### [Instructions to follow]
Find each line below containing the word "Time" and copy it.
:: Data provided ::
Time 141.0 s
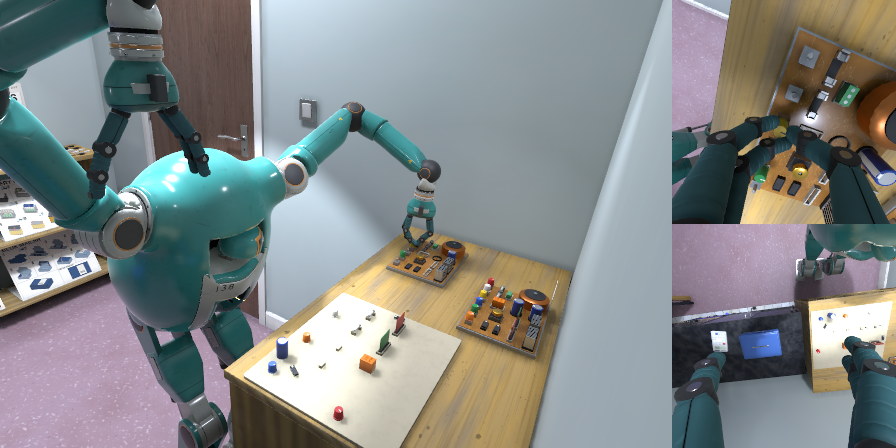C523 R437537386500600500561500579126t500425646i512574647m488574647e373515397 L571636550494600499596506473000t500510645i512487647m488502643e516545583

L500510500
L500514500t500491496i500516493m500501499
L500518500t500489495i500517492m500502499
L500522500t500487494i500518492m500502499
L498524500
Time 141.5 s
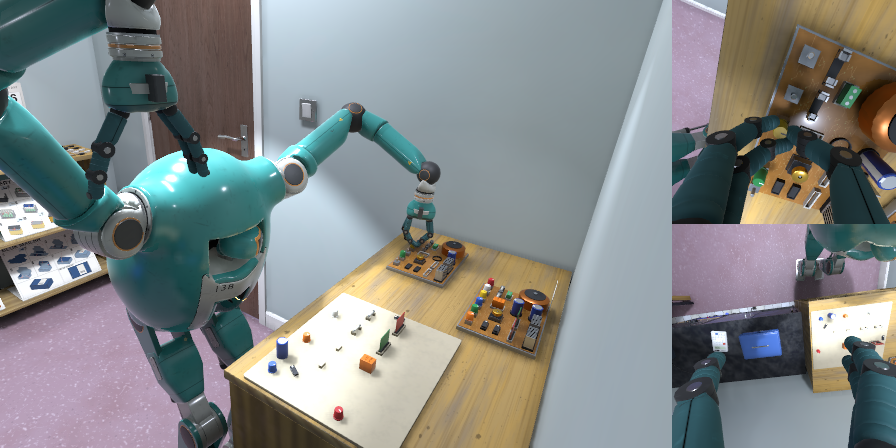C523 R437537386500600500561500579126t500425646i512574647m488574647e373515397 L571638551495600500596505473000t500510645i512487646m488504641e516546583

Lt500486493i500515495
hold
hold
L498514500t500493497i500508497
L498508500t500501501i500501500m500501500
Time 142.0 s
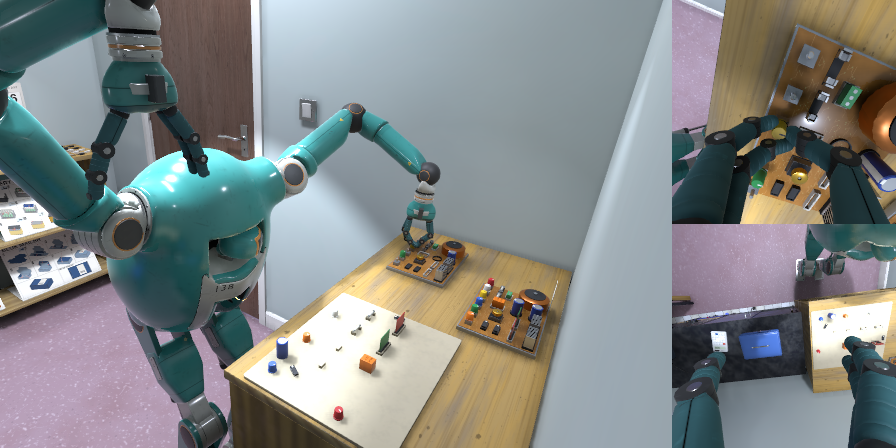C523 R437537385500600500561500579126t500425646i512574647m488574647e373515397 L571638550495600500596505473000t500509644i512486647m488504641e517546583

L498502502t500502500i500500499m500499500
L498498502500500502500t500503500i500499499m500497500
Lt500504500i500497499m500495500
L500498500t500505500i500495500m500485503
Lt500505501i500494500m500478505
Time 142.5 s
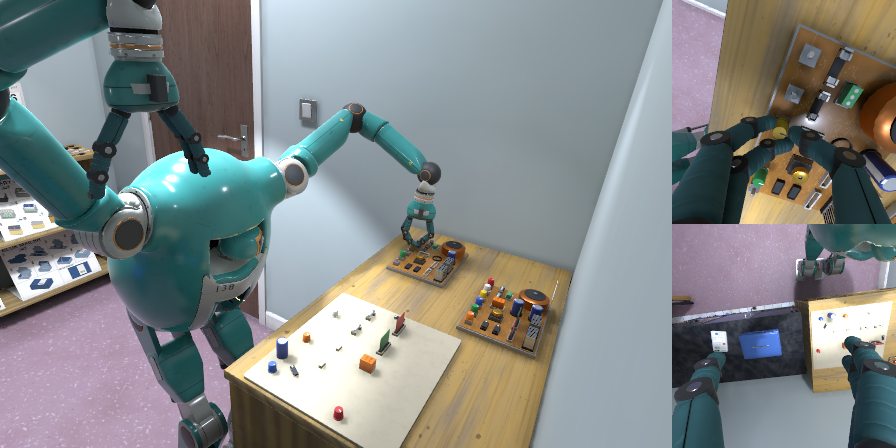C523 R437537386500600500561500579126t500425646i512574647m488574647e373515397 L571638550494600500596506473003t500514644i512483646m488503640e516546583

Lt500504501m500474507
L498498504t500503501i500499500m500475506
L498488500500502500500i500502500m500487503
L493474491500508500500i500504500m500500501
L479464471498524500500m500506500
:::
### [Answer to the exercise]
Time 141.0 s
Time 141.5 s
Time 142.0 s
Time 142.5 s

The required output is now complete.